Bucketing and filtering in computational geometry
Author:Jyrki Katajainen
Publication:Ph.D. Thesis, Department of Computer Science, University of Turku (1987), vi+120 pp.
Abstract:This thesis summarizes the work on computational geometry which I have done during the last five years at the University of Turku. The computational complexity of three geometrical proximity problems is examined: How to construct a minimum spanning tree, the relative neighbourhood graph, and the Delaunay diagram (a Delaunay triangulation) for a finite set of points in a two-dimensional coordinate space with the Lp metric as a distance measure.

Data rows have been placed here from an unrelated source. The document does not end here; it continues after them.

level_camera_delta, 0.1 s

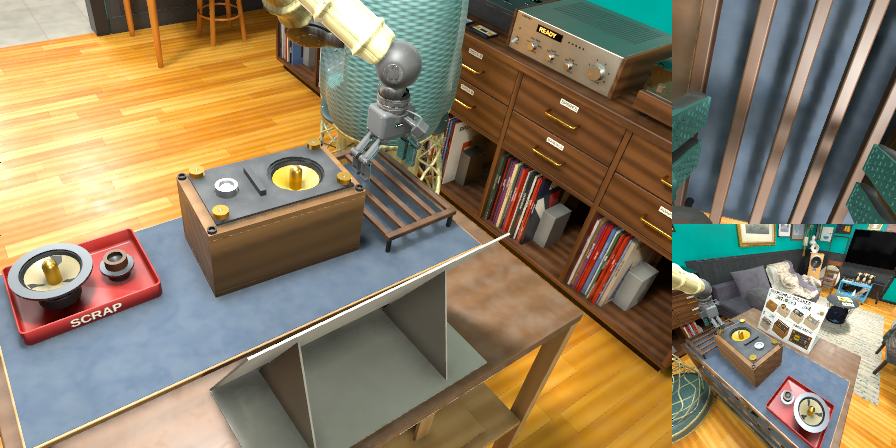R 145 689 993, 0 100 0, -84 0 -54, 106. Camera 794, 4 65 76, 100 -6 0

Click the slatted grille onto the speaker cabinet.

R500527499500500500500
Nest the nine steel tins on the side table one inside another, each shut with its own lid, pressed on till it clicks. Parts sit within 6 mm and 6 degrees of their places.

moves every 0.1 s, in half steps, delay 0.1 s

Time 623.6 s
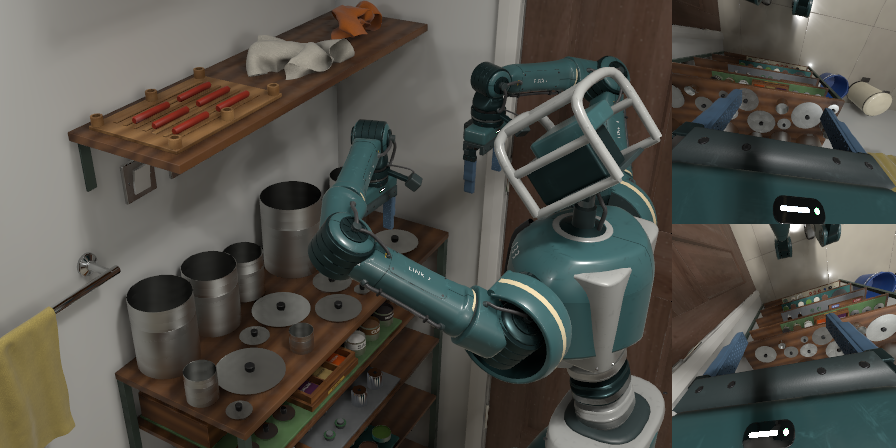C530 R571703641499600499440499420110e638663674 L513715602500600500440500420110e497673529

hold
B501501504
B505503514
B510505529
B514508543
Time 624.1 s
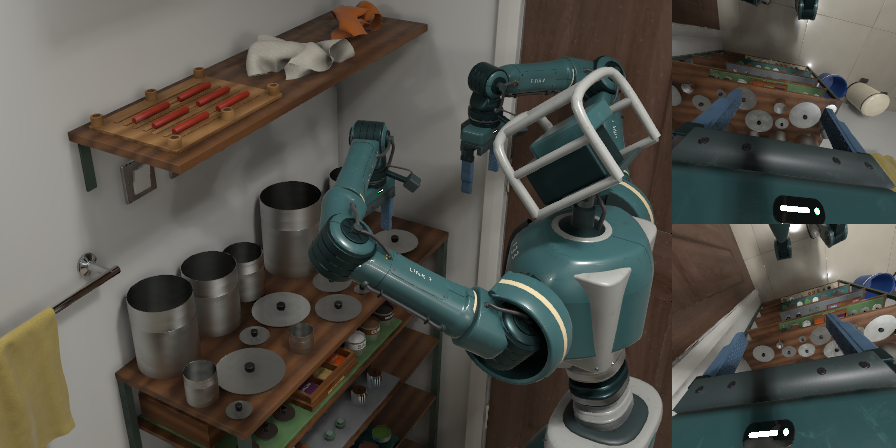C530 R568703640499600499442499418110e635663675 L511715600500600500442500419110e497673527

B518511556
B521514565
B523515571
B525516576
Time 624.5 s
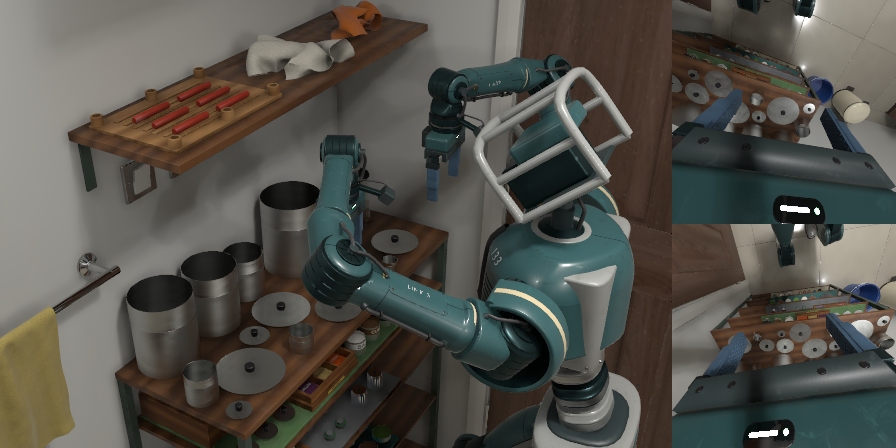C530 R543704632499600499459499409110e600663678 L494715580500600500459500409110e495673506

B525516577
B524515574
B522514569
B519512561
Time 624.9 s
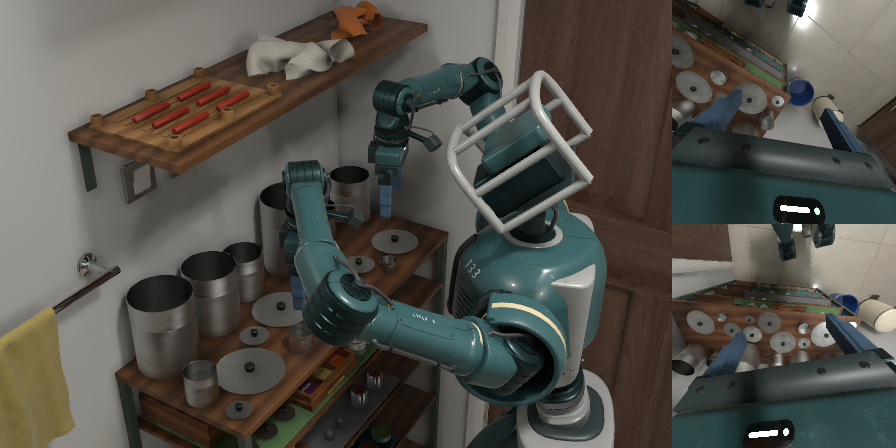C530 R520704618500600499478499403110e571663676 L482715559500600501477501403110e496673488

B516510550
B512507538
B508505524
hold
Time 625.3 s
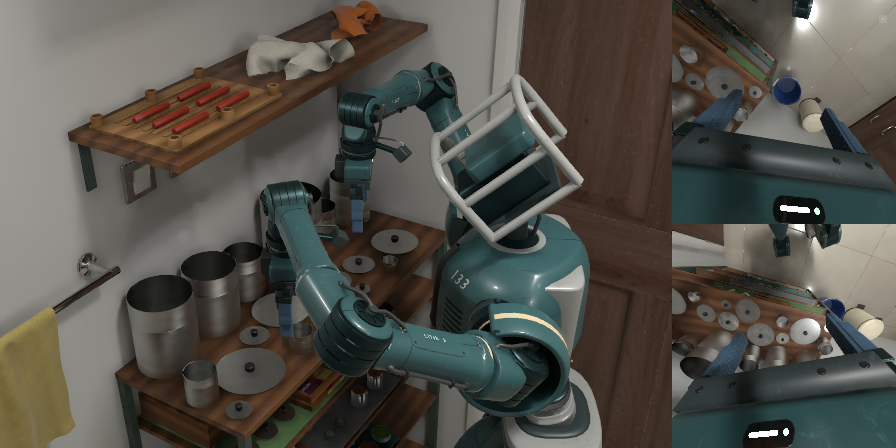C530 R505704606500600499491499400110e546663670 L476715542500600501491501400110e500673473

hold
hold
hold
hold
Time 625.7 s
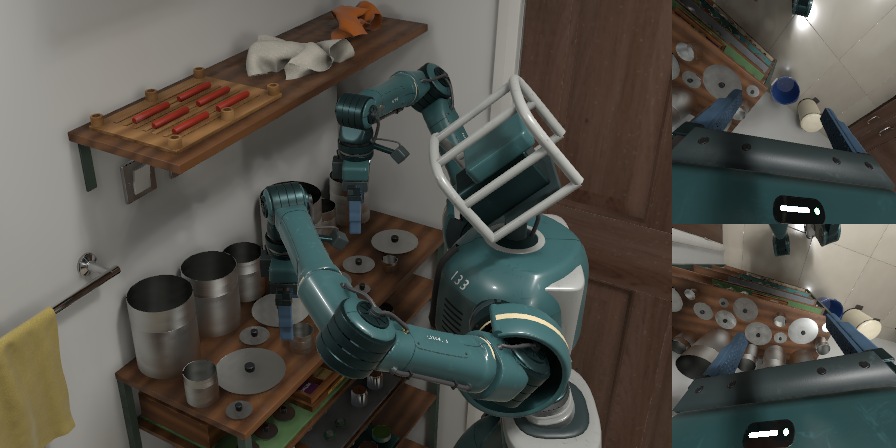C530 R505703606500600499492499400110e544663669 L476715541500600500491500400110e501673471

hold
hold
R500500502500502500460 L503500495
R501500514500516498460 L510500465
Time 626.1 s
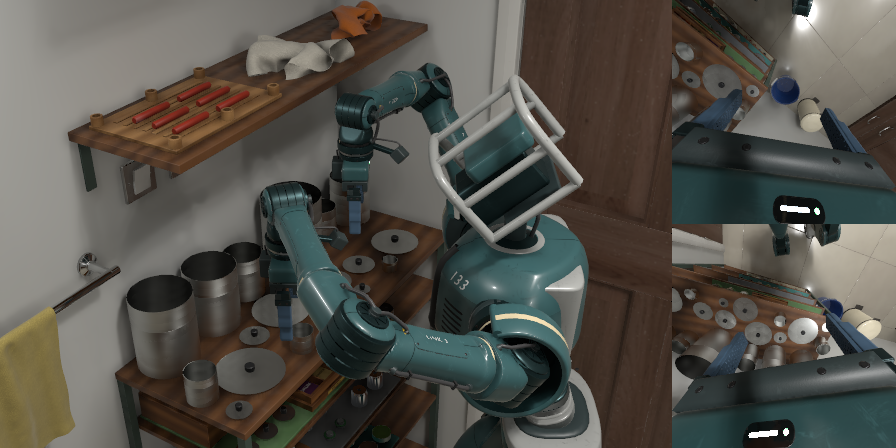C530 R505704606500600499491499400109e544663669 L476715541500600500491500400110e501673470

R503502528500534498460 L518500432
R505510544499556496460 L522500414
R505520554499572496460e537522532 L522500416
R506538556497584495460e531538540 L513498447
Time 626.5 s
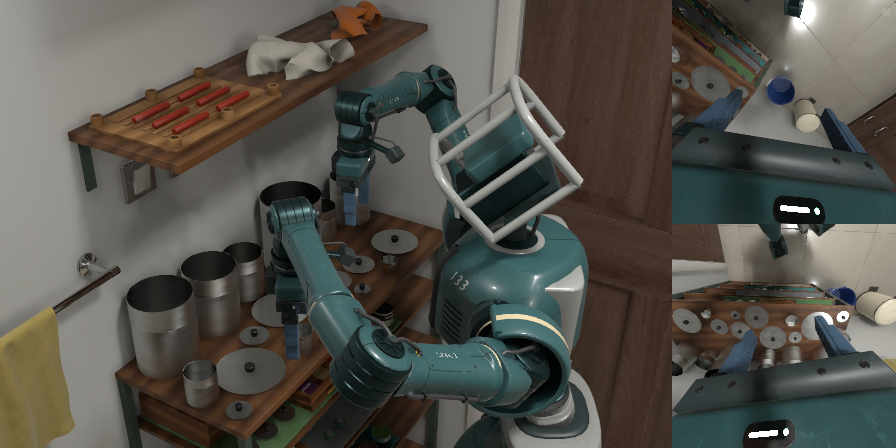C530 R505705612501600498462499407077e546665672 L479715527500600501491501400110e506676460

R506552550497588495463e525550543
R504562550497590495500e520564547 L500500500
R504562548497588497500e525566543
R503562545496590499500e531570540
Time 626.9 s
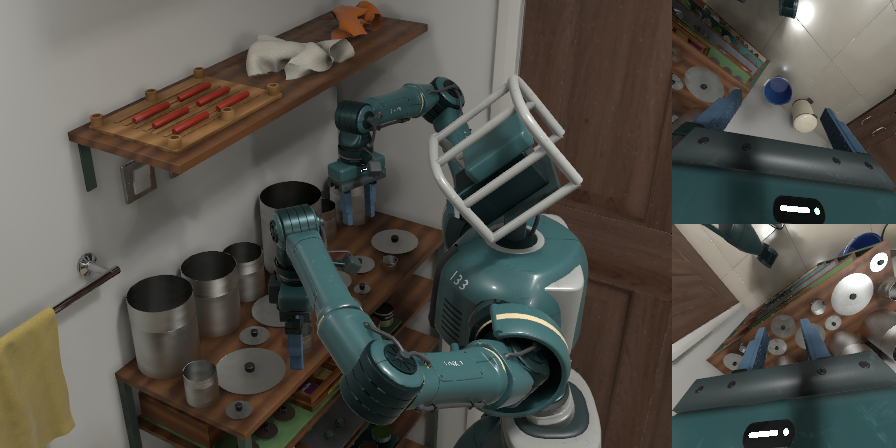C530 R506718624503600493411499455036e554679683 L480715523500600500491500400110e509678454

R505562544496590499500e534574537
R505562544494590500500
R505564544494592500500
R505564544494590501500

   The main contributions of this work are:

  • A simple expected-time optimal algorithm for relative neighbourhood graphs. The algorithm works for any Lp metric, 1 ≤ p ≤ ∞. Similar ideas can be used to obtain a simple algorithm for minimum spanning trees, as well as for Delaunay diagrams (triangulations).
  • A simple expected-time and worst-case time optimal algorithm for Delaunay diagrams (triangulations). The algorithm works for any Lp metric, 1 < p < ∞.
  • A worst-case optimal algorithm for relative neighbourhood graphs in L1 and L metrics.

   To some extent, the minimum spanning tree and relative neighbourhood graph problems are also considered in a multidimensional space. Two methodologies, bucketing and filtering, are extensively used in developing the algorithms. Most of the algorithms proposed are implemented, and compared experimentally with existing algorithms.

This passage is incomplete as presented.